Ethyl Corp. - Specimen Stock Certificate
Inv# SE3952 Specimen StockVirginia
Specimen Stock printed by American Bank Note Company. Ethyl Corporation is a fuel additive company headquartered in Richmond, Virginia, in the United States. The company is a distributor of fuel additives. Among other products, Ethyl Corporation distributes tetraethyl lead, an additive used to make leaded gasoline.

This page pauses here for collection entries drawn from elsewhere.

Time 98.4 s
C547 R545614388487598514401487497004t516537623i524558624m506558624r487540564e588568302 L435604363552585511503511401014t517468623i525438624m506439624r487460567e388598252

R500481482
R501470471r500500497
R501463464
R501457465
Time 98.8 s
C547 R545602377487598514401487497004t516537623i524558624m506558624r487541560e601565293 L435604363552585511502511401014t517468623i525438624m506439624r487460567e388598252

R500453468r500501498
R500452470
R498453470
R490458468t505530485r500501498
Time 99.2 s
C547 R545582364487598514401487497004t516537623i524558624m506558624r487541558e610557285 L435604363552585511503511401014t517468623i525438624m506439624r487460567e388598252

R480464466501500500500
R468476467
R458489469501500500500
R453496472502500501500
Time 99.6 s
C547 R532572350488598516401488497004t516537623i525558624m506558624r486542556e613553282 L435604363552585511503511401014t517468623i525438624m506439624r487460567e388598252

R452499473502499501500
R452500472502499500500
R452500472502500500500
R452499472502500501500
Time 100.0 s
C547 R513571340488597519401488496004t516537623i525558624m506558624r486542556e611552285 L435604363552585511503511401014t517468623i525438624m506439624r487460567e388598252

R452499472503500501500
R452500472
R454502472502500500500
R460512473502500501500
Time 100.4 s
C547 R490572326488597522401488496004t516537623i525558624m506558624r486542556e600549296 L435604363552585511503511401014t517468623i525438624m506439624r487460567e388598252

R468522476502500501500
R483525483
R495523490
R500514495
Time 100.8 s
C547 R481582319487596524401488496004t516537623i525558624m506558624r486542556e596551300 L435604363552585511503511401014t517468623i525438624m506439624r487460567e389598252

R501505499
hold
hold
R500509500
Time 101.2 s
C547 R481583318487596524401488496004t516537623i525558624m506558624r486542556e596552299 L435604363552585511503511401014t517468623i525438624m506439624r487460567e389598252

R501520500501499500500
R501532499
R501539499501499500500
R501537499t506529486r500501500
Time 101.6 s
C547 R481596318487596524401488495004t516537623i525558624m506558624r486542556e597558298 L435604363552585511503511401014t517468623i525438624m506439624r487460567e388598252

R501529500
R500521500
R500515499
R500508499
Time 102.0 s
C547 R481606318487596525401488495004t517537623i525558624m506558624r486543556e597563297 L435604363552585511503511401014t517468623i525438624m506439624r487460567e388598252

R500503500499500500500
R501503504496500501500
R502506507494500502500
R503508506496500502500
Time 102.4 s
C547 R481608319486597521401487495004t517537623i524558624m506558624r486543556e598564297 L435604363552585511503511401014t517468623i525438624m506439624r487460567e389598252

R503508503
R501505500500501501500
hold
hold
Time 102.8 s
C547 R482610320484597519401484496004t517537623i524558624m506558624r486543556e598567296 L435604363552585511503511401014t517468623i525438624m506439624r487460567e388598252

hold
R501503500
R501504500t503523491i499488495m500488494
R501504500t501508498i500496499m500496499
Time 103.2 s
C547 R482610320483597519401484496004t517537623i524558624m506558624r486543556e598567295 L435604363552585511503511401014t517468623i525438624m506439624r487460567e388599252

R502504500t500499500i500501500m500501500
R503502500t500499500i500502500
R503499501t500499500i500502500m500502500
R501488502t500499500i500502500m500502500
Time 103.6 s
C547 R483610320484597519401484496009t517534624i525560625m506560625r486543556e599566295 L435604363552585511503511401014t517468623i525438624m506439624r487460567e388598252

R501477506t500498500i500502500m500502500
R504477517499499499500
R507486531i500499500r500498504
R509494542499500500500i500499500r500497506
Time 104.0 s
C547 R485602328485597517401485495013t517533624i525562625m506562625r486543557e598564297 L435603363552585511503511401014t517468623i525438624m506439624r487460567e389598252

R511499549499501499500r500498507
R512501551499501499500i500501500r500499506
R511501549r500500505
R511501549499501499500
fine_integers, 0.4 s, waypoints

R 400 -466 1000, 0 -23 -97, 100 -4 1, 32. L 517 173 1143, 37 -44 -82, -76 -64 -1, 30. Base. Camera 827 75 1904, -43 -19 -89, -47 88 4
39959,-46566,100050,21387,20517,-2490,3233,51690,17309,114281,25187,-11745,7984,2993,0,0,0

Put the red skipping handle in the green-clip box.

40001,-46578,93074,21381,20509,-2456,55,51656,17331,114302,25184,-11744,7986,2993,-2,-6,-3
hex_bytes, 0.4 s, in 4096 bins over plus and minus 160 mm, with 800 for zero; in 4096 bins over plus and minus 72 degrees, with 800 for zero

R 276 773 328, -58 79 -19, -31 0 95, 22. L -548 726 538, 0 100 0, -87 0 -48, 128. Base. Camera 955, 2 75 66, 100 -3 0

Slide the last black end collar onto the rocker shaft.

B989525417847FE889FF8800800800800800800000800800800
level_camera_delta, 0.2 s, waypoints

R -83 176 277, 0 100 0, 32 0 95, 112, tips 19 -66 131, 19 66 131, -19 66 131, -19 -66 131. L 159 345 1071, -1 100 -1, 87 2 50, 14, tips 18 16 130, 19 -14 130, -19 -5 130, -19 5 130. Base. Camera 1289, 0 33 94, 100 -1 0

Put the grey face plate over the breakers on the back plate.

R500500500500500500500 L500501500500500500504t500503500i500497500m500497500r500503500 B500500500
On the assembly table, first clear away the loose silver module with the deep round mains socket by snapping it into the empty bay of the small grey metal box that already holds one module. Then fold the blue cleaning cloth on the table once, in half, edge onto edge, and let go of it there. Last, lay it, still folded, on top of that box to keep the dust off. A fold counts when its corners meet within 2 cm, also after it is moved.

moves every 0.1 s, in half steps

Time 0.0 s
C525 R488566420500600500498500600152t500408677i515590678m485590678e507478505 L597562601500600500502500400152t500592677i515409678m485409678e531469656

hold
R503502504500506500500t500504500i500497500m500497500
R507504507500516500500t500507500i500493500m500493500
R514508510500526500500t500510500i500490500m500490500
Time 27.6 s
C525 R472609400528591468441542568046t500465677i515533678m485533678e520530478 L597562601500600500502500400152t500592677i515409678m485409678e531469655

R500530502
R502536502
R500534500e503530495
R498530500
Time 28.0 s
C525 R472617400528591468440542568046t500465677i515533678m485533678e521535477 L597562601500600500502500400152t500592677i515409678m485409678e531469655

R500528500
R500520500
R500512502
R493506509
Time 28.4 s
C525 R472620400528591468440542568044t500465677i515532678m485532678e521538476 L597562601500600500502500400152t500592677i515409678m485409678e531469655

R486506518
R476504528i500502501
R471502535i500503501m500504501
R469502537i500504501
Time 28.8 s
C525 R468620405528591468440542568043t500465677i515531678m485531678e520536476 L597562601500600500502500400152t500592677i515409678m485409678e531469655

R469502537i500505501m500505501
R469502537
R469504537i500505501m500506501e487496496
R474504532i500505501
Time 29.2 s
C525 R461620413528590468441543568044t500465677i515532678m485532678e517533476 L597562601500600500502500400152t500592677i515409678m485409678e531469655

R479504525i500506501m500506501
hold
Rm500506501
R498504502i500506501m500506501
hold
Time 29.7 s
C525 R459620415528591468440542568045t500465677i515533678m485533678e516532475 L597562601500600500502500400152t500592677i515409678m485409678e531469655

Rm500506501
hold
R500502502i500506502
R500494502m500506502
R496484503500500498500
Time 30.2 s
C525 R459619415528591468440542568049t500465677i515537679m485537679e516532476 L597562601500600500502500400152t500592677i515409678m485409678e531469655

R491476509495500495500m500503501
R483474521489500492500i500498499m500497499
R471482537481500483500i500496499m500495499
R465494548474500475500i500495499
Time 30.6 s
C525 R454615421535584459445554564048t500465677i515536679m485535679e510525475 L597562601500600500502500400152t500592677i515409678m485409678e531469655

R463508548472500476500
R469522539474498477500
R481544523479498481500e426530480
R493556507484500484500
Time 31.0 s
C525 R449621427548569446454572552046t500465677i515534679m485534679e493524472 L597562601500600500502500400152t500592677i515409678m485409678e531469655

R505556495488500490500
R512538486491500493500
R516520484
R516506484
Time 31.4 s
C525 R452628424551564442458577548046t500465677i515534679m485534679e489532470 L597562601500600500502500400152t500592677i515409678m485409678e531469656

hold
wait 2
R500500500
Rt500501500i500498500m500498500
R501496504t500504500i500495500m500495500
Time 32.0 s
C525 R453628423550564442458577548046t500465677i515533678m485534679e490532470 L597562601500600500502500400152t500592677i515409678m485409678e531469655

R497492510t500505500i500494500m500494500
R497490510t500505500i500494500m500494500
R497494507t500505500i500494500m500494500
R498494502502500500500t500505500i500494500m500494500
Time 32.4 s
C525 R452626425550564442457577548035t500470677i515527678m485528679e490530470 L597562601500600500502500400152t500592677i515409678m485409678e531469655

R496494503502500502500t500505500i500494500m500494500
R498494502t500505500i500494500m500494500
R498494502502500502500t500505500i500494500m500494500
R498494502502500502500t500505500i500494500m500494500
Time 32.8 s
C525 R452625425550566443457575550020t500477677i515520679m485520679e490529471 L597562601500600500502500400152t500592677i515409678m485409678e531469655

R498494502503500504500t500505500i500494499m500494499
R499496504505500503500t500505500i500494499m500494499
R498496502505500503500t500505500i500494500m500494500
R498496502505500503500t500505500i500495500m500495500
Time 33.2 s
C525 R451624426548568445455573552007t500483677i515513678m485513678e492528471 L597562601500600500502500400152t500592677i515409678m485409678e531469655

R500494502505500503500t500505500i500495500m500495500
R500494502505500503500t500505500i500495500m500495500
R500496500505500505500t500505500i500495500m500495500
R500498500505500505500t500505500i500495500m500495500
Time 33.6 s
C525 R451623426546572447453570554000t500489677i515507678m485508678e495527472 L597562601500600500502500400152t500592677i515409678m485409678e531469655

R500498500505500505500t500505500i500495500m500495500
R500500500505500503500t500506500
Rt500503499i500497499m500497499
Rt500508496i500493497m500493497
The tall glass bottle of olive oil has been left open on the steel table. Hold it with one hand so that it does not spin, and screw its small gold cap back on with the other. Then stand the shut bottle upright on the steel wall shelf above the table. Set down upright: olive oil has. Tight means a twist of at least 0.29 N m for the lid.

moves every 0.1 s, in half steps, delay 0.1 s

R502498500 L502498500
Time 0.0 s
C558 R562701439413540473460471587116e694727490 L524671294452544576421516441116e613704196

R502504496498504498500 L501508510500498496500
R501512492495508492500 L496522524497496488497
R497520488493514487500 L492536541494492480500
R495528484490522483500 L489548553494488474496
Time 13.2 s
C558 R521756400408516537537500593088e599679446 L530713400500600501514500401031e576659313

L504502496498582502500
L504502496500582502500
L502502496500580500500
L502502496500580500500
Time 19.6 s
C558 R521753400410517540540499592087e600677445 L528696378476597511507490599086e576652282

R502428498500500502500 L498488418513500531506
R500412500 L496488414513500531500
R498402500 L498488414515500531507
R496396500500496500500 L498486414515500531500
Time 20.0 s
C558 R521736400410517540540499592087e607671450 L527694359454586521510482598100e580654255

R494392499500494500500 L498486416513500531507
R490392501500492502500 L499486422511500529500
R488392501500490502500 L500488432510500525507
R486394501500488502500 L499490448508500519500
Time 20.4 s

Founded in 1923, Ethyl Corp was formed by General Motors and Standard Oil of New Jersey (Esso). General Motors had the "use patent" for tetraethyllead (TEL) as an antiknock, based on the work of Thomas Midgley Jr., Charles Kettering, and later Charles Allen Thomas, and Esso had the patent for the manufacture of TEL. Since the patents affected the marketing of TEL, General Motors and ESSO formed Ethyl Corp; each parent company had a 50% stake in the new corporation. Since neither company had chemical plant experience, they hired Dupont to operate the manufacturing facilities. After patents ran out, Dupont started manufacture of TEL on their own, and Ethyl started running its own operations. Within the first year of its operation, the company’s plants were plagued by cases of lead poisoning, hallucinations, insanity, and even the deaths of its employees due to exposure to lead. While the company tried to hush the news, at times it was impossible, for example in 1924 when five production workers died and 35 more turned into staggering wrecks at one ill-ventilated facility. To counter these accusations, Thomas Midgley Jr. participated in a press conference to demonstrate the apparent safety of TEL on October 30, 1924, in which he poured TEL over his hands, placed a bottle of the chemical under his nose, and inhaled its vapor for 60 seconds, declaring that he could do this every day without any problems. In fact, he knew the dangers of lead poisoning, having been made seriously ill from over exposure a few months earlier.
The State of New Jersey ordered the TEL plant located at the Bayway refinery in Linden NJ to be closed a few days later, and Jersey Standard was forbidden to manufacture TEL again without state permission. In 1962, Albemarle Paper Manufacturing Company, in Richmond, borrowed $200 million and purchased Ethyl Corporation (Delaware), a corporation 13 times its size. Albemarle then changed its name to Ethyl Corporation. It is believed that General Motors sought to divest itself of "Ethyl Corporation," owing to concern about liabilities of TEL. The 1962 transaction was the largest leveraged buyout at that time. During the 1970s and 1980s, the Ethyl Corporation expanded and diversified in response to the gradual decline of the market for TEL, as the automotive industry shifted to unleaded gasoline in response to the recently passed Clean Air Act, which effectively ended the use of leaded gas in new automobiles. In the late 1980s, Ethyl began to spin off a number of divisions. The aluminum, plastics, and energy units became Tredegar Corporation in 1989. In 1993, it spun off its life insurance company, First Colony Life, and then in 1994, the specialty chemicals business was spun off as an independent, publicly traded company named Albemarle Corporation. In 2004, Ethyl Corporation became a subsidiary of NewMarket Corporation (NYSE: NEU). Read more at https://en.wikipedia.org/wiki/Ethyl_Corporation
Stock and Bond Specimens are made and usually retained by a printer as a record of the contract with a client, generally with manuscript contract notes such as the quantity printed. Specimens are sometimes produced for use by the printing company's sales team as examples of the firm’s products. These are usually marked "Specimen" and have no serial numbers.